Squilla il telefono, Letizia da Milano mi dice «Papà che ti succede?».
La rassicuro e le dico che ho incontrato una vecchia amica, una grande esperta di storia dell’arte. Di nuovo, mi chiede di acquistare “Archaeology Now” di Damien Hirst.
Anke mi sente parlare e sembra svegliarsi dal torpore della tristezza. «Eccolo» dice frugando nella cartella «Guarda che combinazione. L’ho appena acquistato. Glielo presto volentieri, se vuoi. Sembra un catalogo molto bello»
«Vedi cos’è la vita?» dico a lei, ma soprattutto a me stesso.
Mi alzo, ora sento dolore anche al polso. Ci muoviamo per uscire da Villa Borghese, cammino con qualche difficoltà.
Anke lavora al Goethe Institut come esperta di storia dell’arte. Dopo il dottorato non è riuscita a vincere concorsi per la docenza universitaria in Italia, ma è contenta così. Cerca di combattere la depressione. È in cura da uno psichiatra, è dura, dice, ma tira avanti.
Poi continua lo sfogo verso il marito che l’ha pugnalata alle spalle, senza alcun riguardo per i vent’anni vissuti insieme e per la loro figlia adottiva. Anche Maria ha abbandonato la madre per fare l’università a Regensburg.
Vedo davanti a me una donna provata, non gliene è andata una giusta. Lei rimane in piedi tutto il tempo, con le mani nelle tasche come a difendersi.
Mi sento in colpa, anche se non ci sarebbe un motivo.
Dovrei cambiare argomento, e invece penso di darle solidarietà con altri pensieri tristi.
«Nulla è per sempre. Nemmeno i figli sono per sempre, non si salva nulla. Non ce ne rendiamo conto, ma siamo fatti male»

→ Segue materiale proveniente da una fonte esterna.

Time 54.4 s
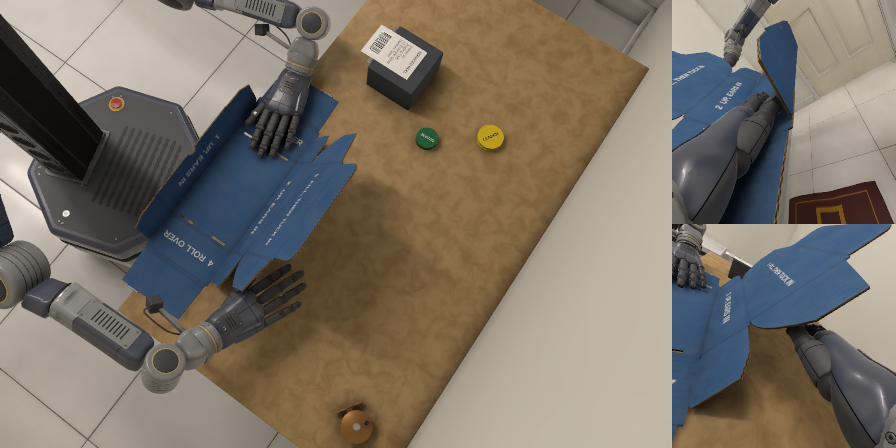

Dovrei dirle che volli innamorarmi di lei per cancellare Enrica dalla mia vita, che sapevo in partenza che non ci sarei riuscito, troppe drammatiche differenze, non ero un uomo libero. La mia confessione sarebbe solo un inutile male a babbo morto.
«Dopo aver incontrato Monica, pensavo di aver accantonato le ansie che mi hanno tormentato fino a una certa età, e invece non è andata così. Passano gli anni, l’amore non soffia così forte e mi accontento, ho messo fine a quelle rincorse della felicità che sono il sale della vita»
«Basta» mi dice Anke scura in volto, «non sopporto tutto questo tuo disincanto, mi fa male sentirti»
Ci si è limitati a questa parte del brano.